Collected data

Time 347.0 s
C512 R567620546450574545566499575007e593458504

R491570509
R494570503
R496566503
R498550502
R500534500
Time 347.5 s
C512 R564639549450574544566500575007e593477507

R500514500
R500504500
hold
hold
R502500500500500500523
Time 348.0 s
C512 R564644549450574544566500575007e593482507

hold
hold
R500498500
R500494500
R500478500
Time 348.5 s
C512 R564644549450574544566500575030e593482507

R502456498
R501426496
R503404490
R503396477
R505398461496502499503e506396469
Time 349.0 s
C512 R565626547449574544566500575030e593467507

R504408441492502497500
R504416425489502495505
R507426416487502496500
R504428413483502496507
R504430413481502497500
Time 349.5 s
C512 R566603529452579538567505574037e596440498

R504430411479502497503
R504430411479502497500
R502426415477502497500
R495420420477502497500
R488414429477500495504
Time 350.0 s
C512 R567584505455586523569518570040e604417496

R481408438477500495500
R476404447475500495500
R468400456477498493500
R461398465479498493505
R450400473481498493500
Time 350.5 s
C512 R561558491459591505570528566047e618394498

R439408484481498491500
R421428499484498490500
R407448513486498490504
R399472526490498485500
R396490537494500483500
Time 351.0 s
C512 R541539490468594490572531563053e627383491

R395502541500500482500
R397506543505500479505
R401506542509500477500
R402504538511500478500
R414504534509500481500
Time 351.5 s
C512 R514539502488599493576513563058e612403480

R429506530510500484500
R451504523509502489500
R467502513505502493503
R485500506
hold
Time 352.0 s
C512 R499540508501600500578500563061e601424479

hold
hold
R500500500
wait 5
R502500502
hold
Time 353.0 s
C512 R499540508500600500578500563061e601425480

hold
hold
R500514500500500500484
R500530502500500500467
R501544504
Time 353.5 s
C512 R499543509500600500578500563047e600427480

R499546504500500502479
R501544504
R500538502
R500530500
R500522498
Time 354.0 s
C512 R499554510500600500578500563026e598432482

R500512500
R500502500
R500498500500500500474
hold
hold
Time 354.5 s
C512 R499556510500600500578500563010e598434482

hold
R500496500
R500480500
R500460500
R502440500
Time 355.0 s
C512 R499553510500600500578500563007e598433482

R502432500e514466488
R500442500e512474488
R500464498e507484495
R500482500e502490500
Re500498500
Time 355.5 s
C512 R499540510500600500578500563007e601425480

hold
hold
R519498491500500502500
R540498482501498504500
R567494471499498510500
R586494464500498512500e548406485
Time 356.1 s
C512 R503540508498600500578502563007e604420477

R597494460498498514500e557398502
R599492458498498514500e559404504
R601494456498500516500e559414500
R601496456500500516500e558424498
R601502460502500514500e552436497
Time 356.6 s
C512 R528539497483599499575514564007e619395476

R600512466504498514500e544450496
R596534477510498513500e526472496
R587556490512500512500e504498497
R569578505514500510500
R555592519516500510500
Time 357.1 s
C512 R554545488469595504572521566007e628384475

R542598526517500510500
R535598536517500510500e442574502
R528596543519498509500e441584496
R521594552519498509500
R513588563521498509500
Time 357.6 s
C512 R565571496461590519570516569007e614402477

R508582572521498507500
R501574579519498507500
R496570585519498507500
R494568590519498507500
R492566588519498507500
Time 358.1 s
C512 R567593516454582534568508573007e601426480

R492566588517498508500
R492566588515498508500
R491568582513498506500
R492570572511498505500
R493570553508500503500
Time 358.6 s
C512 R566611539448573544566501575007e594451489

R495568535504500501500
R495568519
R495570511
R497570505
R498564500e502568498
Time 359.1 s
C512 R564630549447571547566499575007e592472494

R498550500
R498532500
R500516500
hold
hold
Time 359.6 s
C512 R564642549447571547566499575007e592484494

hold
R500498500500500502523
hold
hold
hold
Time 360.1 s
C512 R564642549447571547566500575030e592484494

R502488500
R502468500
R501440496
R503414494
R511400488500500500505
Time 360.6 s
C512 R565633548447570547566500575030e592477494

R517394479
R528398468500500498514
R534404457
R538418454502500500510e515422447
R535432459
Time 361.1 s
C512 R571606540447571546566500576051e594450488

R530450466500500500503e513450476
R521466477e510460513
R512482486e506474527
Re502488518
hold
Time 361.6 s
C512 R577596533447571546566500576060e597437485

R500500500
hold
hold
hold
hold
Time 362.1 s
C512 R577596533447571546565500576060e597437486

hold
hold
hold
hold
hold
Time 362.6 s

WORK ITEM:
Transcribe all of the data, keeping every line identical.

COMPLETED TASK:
Time 347.0 s
C512 R567620546450574545566499575007e593458504

R491570509
R494570503
R496566503
R498550502
R500534500
Time 347.5 s
C512 R564639549450574544566500575007e593477507

R500514500
R500504500
hold
hold
R502500500500500500523
Time 348.0 s
C512 R564644549450574544566500575007e593482507

hold
hold
R500498500
R500494500
R500478500
Time 348.5 s
C512 R564644549450574544566500575030e593482507

R502456498
R501426496
R503404490
R503396477
R505398461496502499503e506396469
Time 349.0 s
C512 R565626547449574544566500575030e593467507

R504408441492502497500
R504416425489502495505
R507426416487502496500
R504428413483502496507
R504430413481502497500
Time 349.5 s
C512 R566603529452579538567505574037e596440498

R504430411479502497503
R504430411479502497500
R502426415477502497500
R495420420477502497500
R488414429477500495504
Time 350.0 s
C512 R567584505455586523569518570040e604417496

R481408438477500495500
R476404447475500495500
R468400456477498493500
R461398465479498493505
R450400473481498493500
Time 350.5 s
C512 R561558491459591505570528566047e618394498

R439408484481498491500
R421428499484498490500
R407448513486498490504
R399472526490498485500
R396490537494500483500
Time 351.0 s
C512 R541539490468594490572531563053e627383491

R395502541500500482500
R397506543505500479505
R401506542509500477500
R402504538511500478500
R414504534509500481500
Time 351.5 s
C512 R514539502488599493576513563058e612403480

R429506530510500484500
R451504523509502489500
R467502513505502493503
R485500506
hold
Time 352.0 s
C512 R499540508501600500578500563061e601424479

hold
hold
R500500500
wait 5
R502500502
hold
Time 353.0 s
C512 R499540508500600500578500563061e601425480

hold
hold
R500514500500500500484
R500530502500500500467
R501544504
Time 353.5 s
C512 R499543509500600500578500563047e600427480

R499546504500500502479
R501544504
R500538502
R500530500
R500522498
Time 354.0 s
C512 R499554510500600500578500563026e598432482

R500512500
R500502500
R500498500500500500474
hold
hold
Time 354.5 s
C512 R499556510500600500578500563010e598434482

hold
R500496500
R500480500
R500460500
R502440500
Time 355.0 s
C512 R499553510500600500578500563007e598433482

R502432500e514466488
R500442500e512474488
R500464498e507484495
R500482500e502490500
Re500498500
Time 355.5 s
C512 R499540510500600500578500563007e601425480

hold
hold
R519498491500500502500
R540498482501498504500
R567494471499498510500
R586494464500498512500e548406485
Time 356.1 s
C512 R503540508498600500578502563007e604420477

R597494460498498514500e557398502
R599492458498498514500e559404504
R601494456498500516500e559414500
R601496456500500516500e558424498
R601502460502500514500e552436497
Time 356.6 s
C512 R528539497483599499575514564007e619395476

R600512466504498514500e544450496
R596534477510498513500e526472496
R587556490512500512500e504498497
R569578505514500510500
R555592519516500510500
Time 357.1 s
C512 R554545488469595504572521566007e628384475

R542598526517500510500
R535598536517500510500e442574502
R528596543519498509500e441584496
R521594552519498509500
R513588563521498509500
Time 357.6 s
C512 R565571496461590519570516569007e614402477

R508582572521498507500
R501574579519498507500
R496570585519498507500
R494568590519498507500
R492566588519498507500
Time 358.1 s
C512 R567593516454582534568508573007e601426480

R492566588517498508500
R492566588515498508500
R491568582513498506500
R492570572511498505500
R493570553508500503500
Time 358.6 s
C512 R566611539448573544566501575007e594451489

R495568535504500501500
R495568519
R495570511
R497570505
R498564500e502568498
Time 359.1 s
C512 R564630549447571547566499575007e592472494

R498550500
R498532500
R500516500
hold
hold
Time 359.6 s
C512 R564642549447571547566499575007e592484494

hold
R500498500500500502523
hold
hold
hold
Time 360.1 s
C512 R564642549447571547566500575030e592484494

R502488500
R502468500
R501440496
R503414494
R511400488500500500505
Time 360.6 s
C512 R565633548447570547566500575030e592477494

R517394479
R528398468500500498514
R534404457
R538418454502500500510e515422447
R535432459
Time 361.1 s
C512 R571606540447571546566500576051e594450488

R530450466500500500503e513450476
R521466477e510460513
R512482486e506474527
Re502488518
hold
Time 361.6 s
C512 R577596533447571546566500576060e597437485

R500500500
hold
hold
hold
hold
Time 362.1 s
C512 R577596533447571546565500576060e597437486

hold
hold
hold
hold
hold
Time 362.6 s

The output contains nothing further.